1611. Les dommages-intérêts dus au créancier compensent la perte qu’il subit et le gain dont il est privé. On tient compte, pour les déterminer, du préjudice futur lorsqu’il est certain et qu’il est susceptible d’être évalué. | 1611. The damages due to the creditor compensate for the amount of the loss he has sustained and the profit of which he has been deprived. Future injury which is certain and assessable is taken into account in awarding damages. |
[116] Aucune des demanderesses ne produit une expertise médicale démontrant que les gestes posés à leur endroit ont causé, à l’une ou l’autre, des séquelles permanentes. Chacune réclame une indemnité pour le préjudice moral qu’elle a subi.
[117] Quantifier un tel préjudice ne relève pas de la science exacte. La Cour d’appel s’exprime comme suit à ce sujet dans M.G. c. Pinsonneault[23] :
306] D’abord, rappelons, comme nous l’avons vu, que la réparation des pertes non pécuniaires diffère qualitativement de l’indemnisation des pertes pécuniaires. Il s’agit là d’un préjudice qui, strictement, ne peut être réparé. Qu’il suffise de réitérer que « [l]e bonheur et la vie n’ont pas de prix », ce qui fait en sorte que l’évaluation de ces pertes est « plus un exercice philosophique et social qu’un exercice juridique ou logique ». L’indemnité allouée doit néanmoins être équitable et raisonnable.
[Renvois omis]
[118] Chaque cas doit être analysé en fonction de ses circonstances particulières dont la nature des gestes posés, leur fréquence, l’âge de la victime, leur impact sur cette dernière.

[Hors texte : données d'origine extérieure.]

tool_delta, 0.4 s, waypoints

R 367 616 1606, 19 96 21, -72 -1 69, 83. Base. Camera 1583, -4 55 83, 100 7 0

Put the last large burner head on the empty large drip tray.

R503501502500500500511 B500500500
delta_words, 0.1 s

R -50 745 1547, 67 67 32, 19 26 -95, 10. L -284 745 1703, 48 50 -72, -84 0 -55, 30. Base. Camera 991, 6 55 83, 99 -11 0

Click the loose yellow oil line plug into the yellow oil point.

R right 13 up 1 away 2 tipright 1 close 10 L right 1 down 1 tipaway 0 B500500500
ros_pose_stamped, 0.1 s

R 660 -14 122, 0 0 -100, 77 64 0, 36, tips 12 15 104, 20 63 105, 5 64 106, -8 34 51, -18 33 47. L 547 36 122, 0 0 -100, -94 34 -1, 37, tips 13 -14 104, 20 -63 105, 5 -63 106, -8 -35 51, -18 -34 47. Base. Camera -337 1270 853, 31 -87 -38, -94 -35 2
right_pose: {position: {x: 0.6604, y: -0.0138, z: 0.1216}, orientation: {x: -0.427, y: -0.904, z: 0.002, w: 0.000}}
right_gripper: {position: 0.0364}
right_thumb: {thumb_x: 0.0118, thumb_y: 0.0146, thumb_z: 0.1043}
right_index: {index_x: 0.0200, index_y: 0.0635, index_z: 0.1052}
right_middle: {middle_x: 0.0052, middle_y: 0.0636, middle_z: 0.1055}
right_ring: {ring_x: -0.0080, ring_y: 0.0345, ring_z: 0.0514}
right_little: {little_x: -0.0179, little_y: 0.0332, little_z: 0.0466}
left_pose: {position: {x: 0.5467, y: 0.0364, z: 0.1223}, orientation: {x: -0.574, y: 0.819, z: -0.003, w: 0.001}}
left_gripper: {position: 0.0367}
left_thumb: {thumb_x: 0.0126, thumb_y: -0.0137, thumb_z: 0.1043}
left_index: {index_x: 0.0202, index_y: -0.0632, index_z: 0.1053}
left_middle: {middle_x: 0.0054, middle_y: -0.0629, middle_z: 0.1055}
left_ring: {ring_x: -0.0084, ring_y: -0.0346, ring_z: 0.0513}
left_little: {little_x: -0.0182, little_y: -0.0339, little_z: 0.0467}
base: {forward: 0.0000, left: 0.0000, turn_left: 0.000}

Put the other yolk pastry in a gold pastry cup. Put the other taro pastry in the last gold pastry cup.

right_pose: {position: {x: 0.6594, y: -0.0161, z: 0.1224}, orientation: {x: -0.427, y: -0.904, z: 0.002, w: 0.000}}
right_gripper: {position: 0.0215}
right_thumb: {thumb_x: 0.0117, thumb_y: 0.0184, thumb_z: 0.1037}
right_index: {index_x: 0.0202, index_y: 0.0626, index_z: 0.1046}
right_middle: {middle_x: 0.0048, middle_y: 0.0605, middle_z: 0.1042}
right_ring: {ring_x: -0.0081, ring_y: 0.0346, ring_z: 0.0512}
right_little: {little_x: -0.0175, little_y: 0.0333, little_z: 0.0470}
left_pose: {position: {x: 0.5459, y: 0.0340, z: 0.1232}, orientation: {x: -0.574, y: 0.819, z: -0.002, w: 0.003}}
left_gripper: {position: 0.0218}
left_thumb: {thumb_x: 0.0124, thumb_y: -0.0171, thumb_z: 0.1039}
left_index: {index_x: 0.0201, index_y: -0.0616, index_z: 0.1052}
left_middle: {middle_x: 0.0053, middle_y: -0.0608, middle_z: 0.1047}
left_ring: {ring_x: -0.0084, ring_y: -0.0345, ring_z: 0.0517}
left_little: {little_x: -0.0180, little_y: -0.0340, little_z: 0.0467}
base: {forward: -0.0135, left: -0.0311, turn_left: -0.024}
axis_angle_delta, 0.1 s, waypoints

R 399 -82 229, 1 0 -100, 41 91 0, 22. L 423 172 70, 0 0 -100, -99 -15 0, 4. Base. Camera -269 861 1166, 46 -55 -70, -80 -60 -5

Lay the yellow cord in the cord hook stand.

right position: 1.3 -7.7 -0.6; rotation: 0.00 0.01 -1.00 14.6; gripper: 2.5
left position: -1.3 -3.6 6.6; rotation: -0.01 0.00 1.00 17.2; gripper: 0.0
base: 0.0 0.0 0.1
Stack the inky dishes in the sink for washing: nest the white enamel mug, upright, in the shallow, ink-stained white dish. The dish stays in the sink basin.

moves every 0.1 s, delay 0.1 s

[119] Il existe peu ou pas de jurisprudence où un tribunal judiciaire a accordé un montant pour compenser un préjudice moral dans des circonstances similaires à la présente affaire. Les cas répertoriés concernent, pour la plupart, des agressions plus violentes, plus intrusives[24].
[120] Dans E.C. c. École Saint-Vincent-Marie[25], le tribunal retient la responsabilité d’une commission scolaire à l’égard du préjudice subi par une étudiante âgée de 11 ans, victime à l’école, pendant l’année scolaire 2010 – 2011, de gestes inappropriés de la part de cinq garçons, dont un incident à caractère sexuel. Bien qu’il entretienne des doutes entre les incidents et les problèmes allégués par l’étudiante[26], il lui accorde 10 000 $ en dommages-intérêts pour stress, trouble psychologique, perte de jouissance de la vie, inconvénients.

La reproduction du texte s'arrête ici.